- Coat of arms
- Interactive map of Gmina Krokowa
- Coordinates (Krokowa): 54°46′50″N 18°9′35″E﻿ / ﻿54.78056°N 18.15972°E
- Country: Poland
- Voivodeship: Pomeranian
- County: Puck
- Seat: Krokowa

Area
- • Total: 211.83 km^{2} (81.79 sq mi)

Population (2006)
- • Total: 10,089
- • Density: 47.628/km^{2} (123.36/sq mi)
- Website: http://www.krokowa.pl

= Gmina Krokowa =

Gmina Krokowa (Krokòwa) is a rural gmina (administrative district) in Puck County, Pomeranian Voivodeship, in northern Poland. Its seat is the village of Krokowa, which lies approximately 18 km north-west of Puck and 56 km north-west of the regional capital Gdańsk.

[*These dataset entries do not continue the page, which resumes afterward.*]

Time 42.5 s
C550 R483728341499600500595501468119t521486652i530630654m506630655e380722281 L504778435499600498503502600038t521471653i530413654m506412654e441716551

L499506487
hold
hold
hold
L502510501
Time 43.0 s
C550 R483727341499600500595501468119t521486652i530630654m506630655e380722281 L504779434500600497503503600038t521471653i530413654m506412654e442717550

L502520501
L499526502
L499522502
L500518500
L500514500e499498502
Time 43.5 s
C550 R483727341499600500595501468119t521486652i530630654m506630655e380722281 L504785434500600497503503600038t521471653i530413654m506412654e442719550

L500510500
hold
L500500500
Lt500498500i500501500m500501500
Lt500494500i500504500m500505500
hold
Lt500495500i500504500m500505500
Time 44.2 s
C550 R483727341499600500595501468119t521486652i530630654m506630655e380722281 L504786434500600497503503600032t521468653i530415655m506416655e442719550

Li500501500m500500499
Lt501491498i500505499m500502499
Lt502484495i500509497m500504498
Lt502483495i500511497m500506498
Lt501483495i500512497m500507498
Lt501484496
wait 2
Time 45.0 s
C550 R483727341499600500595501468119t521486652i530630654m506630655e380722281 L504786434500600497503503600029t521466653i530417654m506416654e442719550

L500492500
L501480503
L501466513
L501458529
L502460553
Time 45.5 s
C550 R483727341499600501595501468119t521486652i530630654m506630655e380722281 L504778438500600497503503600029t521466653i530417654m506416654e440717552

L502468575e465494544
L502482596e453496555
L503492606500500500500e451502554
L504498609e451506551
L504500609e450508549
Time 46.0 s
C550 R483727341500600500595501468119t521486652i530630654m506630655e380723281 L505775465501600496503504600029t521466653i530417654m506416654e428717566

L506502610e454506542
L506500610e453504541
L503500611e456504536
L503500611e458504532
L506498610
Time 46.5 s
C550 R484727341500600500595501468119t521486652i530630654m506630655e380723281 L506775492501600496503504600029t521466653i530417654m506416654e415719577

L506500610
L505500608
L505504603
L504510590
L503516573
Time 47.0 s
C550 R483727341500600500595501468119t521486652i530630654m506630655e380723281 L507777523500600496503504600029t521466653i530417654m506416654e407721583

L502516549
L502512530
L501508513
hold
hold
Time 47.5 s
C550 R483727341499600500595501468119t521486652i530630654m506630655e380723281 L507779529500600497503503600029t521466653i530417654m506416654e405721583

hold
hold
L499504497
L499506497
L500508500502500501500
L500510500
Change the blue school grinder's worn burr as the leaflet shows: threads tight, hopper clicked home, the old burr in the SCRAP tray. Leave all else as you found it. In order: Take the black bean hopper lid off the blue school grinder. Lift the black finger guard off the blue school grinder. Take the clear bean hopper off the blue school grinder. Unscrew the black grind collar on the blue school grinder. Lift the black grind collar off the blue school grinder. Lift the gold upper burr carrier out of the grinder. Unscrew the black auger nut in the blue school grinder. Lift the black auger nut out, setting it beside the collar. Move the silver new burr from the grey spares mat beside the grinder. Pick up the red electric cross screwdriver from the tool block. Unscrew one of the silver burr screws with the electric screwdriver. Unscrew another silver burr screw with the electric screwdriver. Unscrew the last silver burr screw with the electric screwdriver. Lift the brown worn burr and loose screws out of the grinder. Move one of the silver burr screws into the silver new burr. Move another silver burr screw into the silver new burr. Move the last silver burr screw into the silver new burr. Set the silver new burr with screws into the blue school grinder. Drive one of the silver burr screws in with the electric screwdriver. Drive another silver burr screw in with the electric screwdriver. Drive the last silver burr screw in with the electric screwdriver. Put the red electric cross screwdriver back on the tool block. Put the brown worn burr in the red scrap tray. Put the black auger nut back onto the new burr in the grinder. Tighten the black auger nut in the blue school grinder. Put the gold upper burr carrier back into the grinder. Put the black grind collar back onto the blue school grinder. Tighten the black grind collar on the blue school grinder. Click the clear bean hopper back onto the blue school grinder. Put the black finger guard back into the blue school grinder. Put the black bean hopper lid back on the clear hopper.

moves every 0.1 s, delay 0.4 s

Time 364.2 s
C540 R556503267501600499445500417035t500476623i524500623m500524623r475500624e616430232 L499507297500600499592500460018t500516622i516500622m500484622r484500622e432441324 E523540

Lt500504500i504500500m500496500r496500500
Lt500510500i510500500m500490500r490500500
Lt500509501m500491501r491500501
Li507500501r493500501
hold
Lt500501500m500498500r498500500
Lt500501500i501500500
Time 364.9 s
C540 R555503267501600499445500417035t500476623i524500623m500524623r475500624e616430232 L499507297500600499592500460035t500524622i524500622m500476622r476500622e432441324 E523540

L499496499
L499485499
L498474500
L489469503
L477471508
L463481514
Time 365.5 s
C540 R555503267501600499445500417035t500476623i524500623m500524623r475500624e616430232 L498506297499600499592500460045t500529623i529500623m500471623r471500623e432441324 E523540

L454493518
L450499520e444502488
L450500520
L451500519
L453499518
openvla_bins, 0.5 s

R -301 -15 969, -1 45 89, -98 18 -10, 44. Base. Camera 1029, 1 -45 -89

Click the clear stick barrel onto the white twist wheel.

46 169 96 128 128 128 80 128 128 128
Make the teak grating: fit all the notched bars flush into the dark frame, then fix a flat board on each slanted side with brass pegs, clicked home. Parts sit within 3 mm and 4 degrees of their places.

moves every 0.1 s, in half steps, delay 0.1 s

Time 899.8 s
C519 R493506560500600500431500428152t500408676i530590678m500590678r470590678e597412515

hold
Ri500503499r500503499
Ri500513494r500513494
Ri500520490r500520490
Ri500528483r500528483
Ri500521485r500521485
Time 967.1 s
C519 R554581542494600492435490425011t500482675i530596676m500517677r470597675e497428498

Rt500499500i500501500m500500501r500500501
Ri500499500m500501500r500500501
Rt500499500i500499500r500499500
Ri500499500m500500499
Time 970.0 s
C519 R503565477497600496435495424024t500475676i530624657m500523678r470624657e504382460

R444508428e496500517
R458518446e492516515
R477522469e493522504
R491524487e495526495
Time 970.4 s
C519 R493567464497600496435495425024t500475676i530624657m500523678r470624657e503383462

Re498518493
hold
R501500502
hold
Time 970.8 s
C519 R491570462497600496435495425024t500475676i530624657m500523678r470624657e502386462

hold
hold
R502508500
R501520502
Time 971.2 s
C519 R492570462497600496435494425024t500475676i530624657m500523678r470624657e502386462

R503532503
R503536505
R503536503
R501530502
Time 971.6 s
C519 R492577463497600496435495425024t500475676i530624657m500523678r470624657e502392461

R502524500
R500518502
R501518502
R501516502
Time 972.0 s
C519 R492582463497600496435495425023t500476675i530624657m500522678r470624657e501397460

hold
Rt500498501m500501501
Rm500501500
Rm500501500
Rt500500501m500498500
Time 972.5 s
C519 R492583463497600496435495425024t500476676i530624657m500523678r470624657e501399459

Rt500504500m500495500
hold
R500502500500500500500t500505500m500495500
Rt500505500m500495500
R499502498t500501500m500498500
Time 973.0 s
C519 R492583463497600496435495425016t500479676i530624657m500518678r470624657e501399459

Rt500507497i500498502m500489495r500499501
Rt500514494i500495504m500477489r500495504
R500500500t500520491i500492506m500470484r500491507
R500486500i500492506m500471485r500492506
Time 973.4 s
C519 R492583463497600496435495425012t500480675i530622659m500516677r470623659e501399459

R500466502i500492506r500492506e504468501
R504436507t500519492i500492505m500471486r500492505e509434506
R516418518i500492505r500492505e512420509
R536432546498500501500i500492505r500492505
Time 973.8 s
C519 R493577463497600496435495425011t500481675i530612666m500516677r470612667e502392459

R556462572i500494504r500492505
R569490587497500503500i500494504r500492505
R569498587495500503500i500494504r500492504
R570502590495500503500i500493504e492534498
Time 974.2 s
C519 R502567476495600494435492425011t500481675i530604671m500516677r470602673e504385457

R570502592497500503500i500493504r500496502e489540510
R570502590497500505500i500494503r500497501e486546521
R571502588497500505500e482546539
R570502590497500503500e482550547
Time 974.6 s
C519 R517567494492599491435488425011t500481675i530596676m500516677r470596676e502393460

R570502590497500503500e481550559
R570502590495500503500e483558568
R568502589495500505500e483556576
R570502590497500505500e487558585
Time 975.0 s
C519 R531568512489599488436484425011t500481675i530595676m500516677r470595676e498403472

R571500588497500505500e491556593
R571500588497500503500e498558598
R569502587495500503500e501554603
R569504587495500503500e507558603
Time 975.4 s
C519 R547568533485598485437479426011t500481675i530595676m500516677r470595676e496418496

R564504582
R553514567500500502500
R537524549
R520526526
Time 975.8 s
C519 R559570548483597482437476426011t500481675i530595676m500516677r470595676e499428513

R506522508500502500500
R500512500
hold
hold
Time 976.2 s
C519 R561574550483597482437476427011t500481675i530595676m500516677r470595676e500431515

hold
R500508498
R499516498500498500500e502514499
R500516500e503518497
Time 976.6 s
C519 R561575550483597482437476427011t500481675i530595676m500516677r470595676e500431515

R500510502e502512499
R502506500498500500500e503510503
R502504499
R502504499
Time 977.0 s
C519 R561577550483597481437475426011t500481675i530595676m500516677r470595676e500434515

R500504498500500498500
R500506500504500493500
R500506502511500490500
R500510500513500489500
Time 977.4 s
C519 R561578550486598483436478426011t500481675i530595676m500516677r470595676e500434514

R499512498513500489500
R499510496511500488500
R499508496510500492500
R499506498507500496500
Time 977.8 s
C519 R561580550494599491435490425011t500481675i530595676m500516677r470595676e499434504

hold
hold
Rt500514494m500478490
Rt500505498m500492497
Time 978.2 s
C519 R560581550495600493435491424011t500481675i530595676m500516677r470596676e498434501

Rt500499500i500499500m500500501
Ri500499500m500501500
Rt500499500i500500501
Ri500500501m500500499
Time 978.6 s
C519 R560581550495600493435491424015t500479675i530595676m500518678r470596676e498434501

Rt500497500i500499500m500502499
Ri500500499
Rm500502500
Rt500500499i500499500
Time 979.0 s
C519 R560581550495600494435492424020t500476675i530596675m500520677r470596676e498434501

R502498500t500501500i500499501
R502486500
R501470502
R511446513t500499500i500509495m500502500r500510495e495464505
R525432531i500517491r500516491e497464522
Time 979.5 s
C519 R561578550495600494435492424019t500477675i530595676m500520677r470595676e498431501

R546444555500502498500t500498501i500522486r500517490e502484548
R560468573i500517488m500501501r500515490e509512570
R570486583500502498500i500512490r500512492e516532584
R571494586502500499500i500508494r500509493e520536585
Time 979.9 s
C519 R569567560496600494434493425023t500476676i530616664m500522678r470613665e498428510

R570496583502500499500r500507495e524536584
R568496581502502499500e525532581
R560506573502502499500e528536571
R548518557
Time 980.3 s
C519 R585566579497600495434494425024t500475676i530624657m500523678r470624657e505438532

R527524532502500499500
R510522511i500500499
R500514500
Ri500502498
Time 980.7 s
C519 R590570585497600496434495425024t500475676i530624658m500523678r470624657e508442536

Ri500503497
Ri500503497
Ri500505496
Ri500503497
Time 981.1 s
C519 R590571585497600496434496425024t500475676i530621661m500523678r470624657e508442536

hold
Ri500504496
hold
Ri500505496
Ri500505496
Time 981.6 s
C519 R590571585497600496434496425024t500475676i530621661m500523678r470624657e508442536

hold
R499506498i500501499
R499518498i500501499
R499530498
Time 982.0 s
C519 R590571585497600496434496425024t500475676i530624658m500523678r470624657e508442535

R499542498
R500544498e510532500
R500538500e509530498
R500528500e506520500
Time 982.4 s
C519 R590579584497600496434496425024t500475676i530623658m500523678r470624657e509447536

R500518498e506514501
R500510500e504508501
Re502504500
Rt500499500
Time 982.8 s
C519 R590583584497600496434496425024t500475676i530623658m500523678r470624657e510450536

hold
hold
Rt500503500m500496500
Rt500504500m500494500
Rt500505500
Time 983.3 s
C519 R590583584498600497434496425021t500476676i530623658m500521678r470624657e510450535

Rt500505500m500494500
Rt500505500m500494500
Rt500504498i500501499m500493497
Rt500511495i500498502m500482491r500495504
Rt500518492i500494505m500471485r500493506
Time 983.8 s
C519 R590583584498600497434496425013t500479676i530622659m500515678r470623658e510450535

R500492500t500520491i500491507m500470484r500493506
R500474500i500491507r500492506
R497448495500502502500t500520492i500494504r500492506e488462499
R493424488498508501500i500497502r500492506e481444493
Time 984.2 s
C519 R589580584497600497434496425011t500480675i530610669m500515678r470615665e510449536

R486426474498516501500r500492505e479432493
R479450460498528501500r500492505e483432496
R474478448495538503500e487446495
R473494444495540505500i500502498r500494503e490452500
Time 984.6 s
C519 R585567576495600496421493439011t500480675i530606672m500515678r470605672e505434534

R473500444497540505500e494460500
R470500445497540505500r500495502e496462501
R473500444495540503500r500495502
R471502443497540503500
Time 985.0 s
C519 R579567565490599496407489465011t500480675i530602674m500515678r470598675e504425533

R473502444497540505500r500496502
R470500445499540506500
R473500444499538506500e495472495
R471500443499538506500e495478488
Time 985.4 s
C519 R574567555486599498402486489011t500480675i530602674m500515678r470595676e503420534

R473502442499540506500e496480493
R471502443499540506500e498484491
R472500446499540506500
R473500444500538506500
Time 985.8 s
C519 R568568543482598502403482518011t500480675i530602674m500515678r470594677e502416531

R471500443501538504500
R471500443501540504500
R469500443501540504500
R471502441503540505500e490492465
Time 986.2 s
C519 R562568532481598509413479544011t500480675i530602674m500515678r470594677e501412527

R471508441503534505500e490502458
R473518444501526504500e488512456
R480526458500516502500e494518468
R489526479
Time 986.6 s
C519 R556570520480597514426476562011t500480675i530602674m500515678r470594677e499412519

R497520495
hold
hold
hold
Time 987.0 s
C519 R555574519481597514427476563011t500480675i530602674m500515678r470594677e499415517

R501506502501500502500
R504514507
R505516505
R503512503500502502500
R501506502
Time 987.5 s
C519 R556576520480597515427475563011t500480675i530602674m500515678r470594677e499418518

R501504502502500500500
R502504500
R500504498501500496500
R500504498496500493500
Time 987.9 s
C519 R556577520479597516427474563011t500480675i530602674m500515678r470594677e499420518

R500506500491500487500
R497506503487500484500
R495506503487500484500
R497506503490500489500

The gmina covers an area of 211.83 km2, and as of 2006 its total population is 10,089.

The gmina contains part of the protected area called Coastal Landscape Park.

==Villages==
Gmina Krokowa contains the villages and settlements of Białogóra, Brzyno, Dąbrowa, Dębki, Glinki, Górczyn, Goszczyno, Jeldzino, Karlikowo, Kartoszyno, Karwieńskie Błoto Drugie, Karwieńskie Błoto Pierwsze, Kłanino, Krokowa, Łętowice, Lisewo, Lubkowo, Lubocino, Minkowice, Odargowo, Odargowo-Kolonia, Parszczyce, Parszkowo, Piaśnica, Połchówko, Porąb, Prusewo, Sławoszynko, Sławoszyno, Słuchowo, Sobieńczyce, Sobieńczyce-Myśliwka, Sulicice, Świecino, Szary Dwór, Trzy Młyny, Tyłowo, Wierzchucino, Wybudowania Odargowskie, Żarnowiec and Zielony Dół.

==Neighbouring gminas==
Gmina Krokowa is bordered by the town of Władysławowo and by the gminas of Choczewo, Gniewino, Puck and Wejherowo.